Data models are the underlying structure of a database. It represents data, including the relationships, semantics and constraints governing it. We need to design the database at the physical, logical, and view levels. There are a couple of different popular approaches such as Inmon (Normalised approach), Kimball (Star Schema), Data Vault and one-big table. DBT uses star schema with sources (where the raw data has been already loaded) that move data to staging models where it’s transformed, cleaned and standardised. The staging models are break down in the in the intermediate models on facts and dimension models to finally create the final models of the tables existing in data storages such as live tables in BigQuery or Snowflake.
The DBT approach – Star schema
The Kimball model is a star schema. The best resource of information about the approach is the Kimball Group website. The benefits of using this approach are that it’s familiar and well-documented, capable of handling complex scenarios and provides clarity and stability to a data warehouse. To create a star schema:
- Identify facts. Fact tables are the foundation of a data warehouse. They represent an activity that has urgent business priorities. Things that are occurring or already occurred. The fact table grain must be defined on the business definition level; the business definition is what a single record represents, for example, every single click, impression, store visit, etc. Always we want to build it at the lowest possible grain. It’s much easier to aggregate than go the opposite direction. For example, in a shop, many customers may come regularly for a visit and buy different products during a single visit. We can create a fact table for transactions for each product they purchased as we can aggregate by the number of products they bought on a single visit, the number of times customers purchased a particular product and so on. In the fact table, you will have foreign keys to dimensions and aggregate numeric information. We don’t want descriptions or attributes in the fact tables.
- Determine dimensions – Dimensions add context to the fact. It describes things that exist, like people, places or things, e.g. users, companies, products, customers, etc. You can have slowly changing dimensions, for example, office location. The dimension table may include attributes, dates or numeric values (if categorical data). They are usually flat, wide, de-normalised tables. If you use DBT in the staging layer, you would rename the columns, concatenate them there rather than in the dimensions table. Dimension table simply holds breaks down the table with a specific form. One dimension may join multiple fact tables but you want to avoid dimensions joining directly to other dimension tables. The way that it joins is through the keys, foreign keys linking to other tables.
- Develop marts: Marts join facts and dimensions to create custom views. In DBT we call them final models. You can quickly join on the keys to see the total order by the customer, the busiest time of the day and so on.
I absolutely loved comparison done by Kahan Data solution in his video. The normalised model is called the Inmon approach because of the name of Bill Inmon, the father of a modern data warehouse. There are no data redundancies, and it requires a lot of joints. The data is stored in a normalised form, and the data is fed into departmental data marts, where the data is filtered down to the specific need. Everything is broken up individually. The advantages are that it only stores thoroughly cleaned data, is easier to model as the sources are normalised data structure, and stores all organisational data.
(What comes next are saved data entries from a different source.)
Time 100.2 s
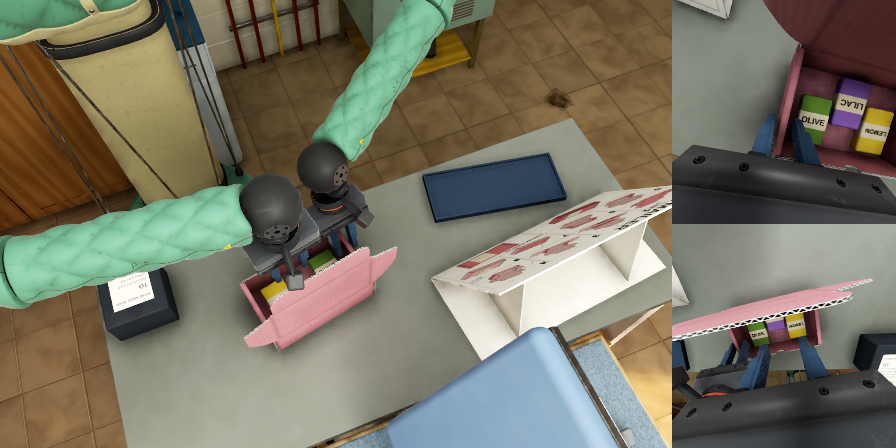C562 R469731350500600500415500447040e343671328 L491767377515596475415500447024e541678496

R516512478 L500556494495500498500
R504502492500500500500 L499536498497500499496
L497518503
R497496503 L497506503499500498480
It has disadvantages, such as slower reporting queries as multiple joins are needed and slow startup time as it needs to be cleaned and follows carefully designed business needs before entering the warehouse. Finally, the separate data marts create gaps between departments in a single organisation.
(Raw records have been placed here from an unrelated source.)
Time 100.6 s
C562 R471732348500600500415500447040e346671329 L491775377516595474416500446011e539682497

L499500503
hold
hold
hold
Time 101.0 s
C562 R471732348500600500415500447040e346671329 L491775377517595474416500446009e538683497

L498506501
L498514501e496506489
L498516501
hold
Data Vault. Everything is split into hubs, links and satellites. The hubs and links hold the metadata, and satellites will contain more descriptive values and context. The benefit is that it is simply a representation of your sources without transformation, but it was mainly designed to store many different forms of data. It is intended to be built incrementally; it’s up and running quickly as transformations are applied later. It also helps with the increasing demand for data lineage.